It is already a year since the amendment of act No. 418/2011 Coll., on criminal liability of legal entities and their prosecution (hereinafter referred to as the “Legal Entity Criminal Liability Act”), published in the Collection of Laws under No. 183/2016, has entered into force. This significant amendment changed the scope and concept of criminal liability of legal entities, including inter alia the possibility for legal entities to exempt from criminal liability in a particular case by fulfilling certain legal conditions. This article shall focus mainly on one way how to achieve that, in particular through implementation of a properly prepared compliance programme. The case law has offered us some important guidelines in this matter during the past year (for example in relation to the ongoing AGROTEC case).
Role of the Compliance Programme
In order to be exempt from criminal liability under conditions set out in Section 8 paragraph 5 of the Legal Entity Criminal Liability Act, the legal entity shall prove that it has made all efforts that could have been reasonably required in order to prevent persons whose actions are attributable to the legal entity from committing an unlawful act. It is suggested that such efforts include also implementation of a functional compliance programme. Such programme usually consists of a set of internal regulations addressing organizational, personal, technical and security issues, the purpose of which is to effectively prevent natural persons from committing unlawful acts within the activities of the legal entity which could lead to criminal liability of the legal entity.

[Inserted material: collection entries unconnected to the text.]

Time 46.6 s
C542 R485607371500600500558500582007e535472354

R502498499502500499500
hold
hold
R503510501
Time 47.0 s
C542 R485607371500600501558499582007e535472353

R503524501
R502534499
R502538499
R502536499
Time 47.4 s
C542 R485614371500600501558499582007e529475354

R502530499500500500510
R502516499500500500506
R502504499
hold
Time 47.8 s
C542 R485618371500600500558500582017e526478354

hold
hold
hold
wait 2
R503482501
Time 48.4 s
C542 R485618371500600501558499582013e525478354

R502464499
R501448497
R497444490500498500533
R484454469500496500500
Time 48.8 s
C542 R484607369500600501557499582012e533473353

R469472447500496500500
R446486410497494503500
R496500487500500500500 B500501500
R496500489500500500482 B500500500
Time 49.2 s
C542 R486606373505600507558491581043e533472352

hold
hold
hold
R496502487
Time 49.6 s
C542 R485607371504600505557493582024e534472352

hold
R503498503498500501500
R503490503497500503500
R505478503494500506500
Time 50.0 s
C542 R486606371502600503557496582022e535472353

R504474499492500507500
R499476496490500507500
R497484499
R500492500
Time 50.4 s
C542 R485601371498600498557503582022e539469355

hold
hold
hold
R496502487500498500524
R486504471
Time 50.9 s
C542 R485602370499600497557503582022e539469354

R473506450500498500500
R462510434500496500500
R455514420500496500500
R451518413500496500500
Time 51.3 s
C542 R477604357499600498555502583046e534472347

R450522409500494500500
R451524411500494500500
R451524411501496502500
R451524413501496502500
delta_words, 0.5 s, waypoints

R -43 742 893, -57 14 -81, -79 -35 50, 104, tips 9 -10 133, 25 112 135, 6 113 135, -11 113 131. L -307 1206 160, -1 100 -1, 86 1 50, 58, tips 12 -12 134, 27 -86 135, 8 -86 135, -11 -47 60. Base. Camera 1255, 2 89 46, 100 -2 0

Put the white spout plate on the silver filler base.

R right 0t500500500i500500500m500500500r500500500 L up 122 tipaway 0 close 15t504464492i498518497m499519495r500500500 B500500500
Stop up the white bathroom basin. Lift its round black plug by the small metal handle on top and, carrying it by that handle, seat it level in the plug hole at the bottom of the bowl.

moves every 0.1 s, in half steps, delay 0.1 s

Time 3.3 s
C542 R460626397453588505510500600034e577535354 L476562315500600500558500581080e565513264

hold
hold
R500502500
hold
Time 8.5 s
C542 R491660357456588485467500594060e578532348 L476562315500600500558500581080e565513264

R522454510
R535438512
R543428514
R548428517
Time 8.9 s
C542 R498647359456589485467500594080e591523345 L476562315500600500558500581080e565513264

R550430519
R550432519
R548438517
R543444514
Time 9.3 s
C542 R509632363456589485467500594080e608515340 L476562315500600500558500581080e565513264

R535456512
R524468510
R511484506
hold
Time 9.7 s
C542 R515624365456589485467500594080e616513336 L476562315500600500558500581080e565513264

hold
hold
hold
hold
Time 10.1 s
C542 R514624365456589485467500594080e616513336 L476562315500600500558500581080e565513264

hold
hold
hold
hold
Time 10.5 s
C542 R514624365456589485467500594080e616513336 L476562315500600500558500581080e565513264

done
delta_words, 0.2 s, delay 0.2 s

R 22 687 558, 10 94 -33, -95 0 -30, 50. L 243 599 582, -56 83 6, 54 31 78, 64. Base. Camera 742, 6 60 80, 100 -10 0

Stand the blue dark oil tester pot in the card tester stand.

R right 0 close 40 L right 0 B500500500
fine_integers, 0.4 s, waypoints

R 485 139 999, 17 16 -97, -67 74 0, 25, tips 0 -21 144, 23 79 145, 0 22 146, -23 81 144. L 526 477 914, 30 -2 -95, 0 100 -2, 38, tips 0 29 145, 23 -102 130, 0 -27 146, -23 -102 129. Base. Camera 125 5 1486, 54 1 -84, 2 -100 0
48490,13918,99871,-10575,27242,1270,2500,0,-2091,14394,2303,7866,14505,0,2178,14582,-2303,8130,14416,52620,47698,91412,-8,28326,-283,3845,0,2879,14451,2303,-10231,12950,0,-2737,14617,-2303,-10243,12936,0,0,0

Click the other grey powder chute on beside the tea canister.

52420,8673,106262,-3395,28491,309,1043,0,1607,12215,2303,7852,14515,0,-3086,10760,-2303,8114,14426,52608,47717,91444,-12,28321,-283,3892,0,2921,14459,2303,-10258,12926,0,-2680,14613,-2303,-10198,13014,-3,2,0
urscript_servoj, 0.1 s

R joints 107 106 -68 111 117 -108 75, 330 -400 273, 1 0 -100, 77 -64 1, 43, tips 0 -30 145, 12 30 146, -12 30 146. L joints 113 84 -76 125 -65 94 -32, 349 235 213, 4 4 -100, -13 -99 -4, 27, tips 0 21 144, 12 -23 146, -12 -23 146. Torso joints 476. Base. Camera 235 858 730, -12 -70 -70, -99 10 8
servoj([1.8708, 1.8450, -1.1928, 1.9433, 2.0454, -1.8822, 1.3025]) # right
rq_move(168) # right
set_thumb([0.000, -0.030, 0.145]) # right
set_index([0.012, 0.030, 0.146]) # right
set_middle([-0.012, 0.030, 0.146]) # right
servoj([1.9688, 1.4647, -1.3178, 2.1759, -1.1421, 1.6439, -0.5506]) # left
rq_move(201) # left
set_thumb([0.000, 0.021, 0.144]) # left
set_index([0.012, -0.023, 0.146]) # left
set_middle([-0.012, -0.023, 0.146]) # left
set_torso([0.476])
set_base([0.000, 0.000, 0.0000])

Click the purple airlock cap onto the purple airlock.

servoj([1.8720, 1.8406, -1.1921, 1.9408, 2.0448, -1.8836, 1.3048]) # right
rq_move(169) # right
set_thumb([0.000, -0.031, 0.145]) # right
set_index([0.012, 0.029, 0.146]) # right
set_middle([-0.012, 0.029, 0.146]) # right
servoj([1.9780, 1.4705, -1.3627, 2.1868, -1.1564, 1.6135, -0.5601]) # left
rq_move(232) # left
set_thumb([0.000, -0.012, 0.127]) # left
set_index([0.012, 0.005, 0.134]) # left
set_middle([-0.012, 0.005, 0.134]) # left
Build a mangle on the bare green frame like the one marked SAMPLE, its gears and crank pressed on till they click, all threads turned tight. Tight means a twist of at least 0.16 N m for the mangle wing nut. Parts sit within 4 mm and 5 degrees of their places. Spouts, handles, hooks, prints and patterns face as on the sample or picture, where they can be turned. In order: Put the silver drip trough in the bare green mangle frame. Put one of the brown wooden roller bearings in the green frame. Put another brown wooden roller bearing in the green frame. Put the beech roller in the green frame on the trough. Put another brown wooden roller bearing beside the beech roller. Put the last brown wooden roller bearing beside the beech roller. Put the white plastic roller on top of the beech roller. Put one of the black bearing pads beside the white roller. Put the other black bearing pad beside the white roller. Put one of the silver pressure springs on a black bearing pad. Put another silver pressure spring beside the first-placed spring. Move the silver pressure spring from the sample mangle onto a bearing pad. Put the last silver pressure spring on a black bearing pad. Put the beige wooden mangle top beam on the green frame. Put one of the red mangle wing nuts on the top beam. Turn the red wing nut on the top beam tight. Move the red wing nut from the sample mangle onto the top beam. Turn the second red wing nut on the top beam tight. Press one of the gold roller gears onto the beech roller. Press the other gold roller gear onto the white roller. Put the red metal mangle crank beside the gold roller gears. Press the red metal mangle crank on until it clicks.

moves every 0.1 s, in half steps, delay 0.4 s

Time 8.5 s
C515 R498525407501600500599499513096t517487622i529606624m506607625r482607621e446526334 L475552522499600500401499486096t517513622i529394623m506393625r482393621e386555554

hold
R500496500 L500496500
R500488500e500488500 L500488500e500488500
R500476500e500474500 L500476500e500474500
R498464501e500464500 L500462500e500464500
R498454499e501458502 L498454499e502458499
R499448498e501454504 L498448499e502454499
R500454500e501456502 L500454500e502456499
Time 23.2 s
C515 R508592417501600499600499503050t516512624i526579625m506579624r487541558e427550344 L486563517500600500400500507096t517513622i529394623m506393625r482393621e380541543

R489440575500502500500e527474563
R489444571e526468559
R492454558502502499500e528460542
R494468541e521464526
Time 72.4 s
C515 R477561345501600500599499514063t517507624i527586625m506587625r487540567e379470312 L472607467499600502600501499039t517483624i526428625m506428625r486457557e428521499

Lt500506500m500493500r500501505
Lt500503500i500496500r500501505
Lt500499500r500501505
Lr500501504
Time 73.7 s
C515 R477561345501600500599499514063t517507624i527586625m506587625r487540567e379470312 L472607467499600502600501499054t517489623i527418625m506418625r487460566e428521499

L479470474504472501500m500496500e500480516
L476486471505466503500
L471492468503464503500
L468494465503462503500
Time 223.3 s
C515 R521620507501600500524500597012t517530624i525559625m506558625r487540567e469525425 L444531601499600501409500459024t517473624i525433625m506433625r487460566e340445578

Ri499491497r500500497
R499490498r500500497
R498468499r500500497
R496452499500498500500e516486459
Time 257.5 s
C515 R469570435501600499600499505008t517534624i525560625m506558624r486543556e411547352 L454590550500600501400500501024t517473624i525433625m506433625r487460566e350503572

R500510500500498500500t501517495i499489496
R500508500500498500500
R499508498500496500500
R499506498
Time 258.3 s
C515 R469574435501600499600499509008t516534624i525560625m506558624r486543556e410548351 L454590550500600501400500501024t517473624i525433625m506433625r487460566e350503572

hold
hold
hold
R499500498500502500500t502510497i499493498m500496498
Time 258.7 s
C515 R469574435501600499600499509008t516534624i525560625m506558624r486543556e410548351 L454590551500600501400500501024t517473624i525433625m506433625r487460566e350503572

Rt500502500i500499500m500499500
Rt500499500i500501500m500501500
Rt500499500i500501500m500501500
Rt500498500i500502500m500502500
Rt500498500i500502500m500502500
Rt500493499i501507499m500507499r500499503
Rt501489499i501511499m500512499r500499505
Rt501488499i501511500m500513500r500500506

However, the High Court in Prague adjudicated in the "AGROTEC" case that the mere existence of the compliance programme was not sufficient and did not lead to the conclusion that a legal entity had made "all efforts that could have been reasonably required" in order to prevent commission of the criminal offense.
How to Make the Compliance Programme Functional?
The High Court in Prague adjudicated that, in order to make a conclusion that the legal entity had made "all efforts that could have been reasonably required," within the meaning described above, it was necessary to inspect the activities of the legal entity in detail and to understand its operation, management, internal controls as well as its ability to respond to the identified problems in an adequate manner.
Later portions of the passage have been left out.